By Associated Press - Friday, October 21, 2016

TOPEKA, Kan. (AP) - A Kansas truck driver convicted of killing a Wichita housekeeper and cutting off her head should not have been convicted of attempted rape because prosecutors used that act to land a capital murder conviction, the Kansas Supreme Court ruled Friday.

Douglas Belt, 54, died in prison of natural causes in April, but the court continued deliberating on his appeal because it had the potential to exonerate him on one or more convictions.

Belt was convicted in 2004 of capital murder, attempted rape and aggravated arson for the 2002 slaying of Lucille Gallegos, 43. Investigators have said the killing - in which Gallegos was beheaded - was one of most gruesome crimes in the city’s history. Her head has never been found.

The court’s ruling on Friday upheld the capital murder and aggravated arson convictions but dismissed the attempted rape count because it was the impetus for the capital murder conviction.

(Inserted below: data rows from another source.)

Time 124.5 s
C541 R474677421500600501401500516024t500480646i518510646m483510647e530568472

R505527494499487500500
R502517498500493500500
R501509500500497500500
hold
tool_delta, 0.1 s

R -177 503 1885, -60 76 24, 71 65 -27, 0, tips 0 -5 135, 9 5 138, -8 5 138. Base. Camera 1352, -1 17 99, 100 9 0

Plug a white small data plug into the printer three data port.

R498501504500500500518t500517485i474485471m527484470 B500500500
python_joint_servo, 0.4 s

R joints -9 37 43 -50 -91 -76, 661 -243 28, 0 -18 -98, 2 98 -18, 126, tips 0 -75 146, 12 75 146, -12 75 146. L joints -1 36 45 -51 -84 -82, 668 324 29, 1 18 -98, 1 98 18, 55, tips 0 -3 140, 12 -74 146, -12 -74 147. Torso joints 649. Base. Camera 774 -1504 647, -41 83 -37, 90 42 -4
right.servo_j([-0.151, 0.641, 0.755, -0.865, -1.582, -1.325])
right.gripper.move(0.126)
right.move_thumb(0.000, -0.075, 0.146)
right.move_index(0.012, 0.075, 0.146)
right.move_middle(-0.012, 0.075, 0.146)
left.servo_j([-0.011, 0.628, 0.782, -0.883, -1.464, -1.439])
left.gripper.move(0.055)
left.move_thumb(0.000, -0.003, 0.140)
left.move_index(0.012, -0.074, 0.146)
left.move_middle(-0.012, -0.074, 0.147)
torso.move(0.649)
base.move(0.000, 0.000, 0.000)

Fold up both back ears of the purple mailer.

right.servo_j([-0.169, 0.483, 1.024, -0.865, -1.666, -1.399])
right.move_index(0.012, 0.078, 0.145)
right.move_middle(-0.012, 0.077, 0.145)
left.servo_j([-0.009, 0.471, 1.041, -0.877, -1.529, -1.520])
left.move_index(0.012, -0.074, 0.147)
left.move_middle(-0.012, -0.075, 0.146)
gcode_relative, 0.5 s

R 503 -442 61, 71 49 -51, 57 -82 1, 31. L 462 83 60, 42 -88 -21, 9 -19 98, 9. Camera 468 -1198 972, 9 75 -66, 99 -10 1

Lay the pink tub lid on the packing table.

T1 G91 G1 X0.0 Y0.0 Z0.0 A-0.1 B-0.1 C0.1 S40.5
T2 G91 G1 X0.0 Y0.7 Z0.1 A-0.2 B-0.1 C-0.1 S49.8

Belt also was suspected in a series of rapes committed between 1989 and 1994, but the Kansas Supreme Court ruled in 2008 that the warrants for those crimes, based on DNA evidence, were not specific enough to meet legal standards.

Gallegos’ June 2002 death at a Wichita apartment complex where she worked prompted the Kansas Bureau of Investigation a year later to admit a mistake involving a blood sample taken after a 1991 rape.

The error was discovered after a sample of Belt’s DNA in the Gallegos case matched blood evidence from the 1991 case, as well as several other rape cases.

Then-KBI Director Larry Welch said some of Belt’s later crimes might have been prevented if the mistake at KBI’s Great Bend lab had not happened.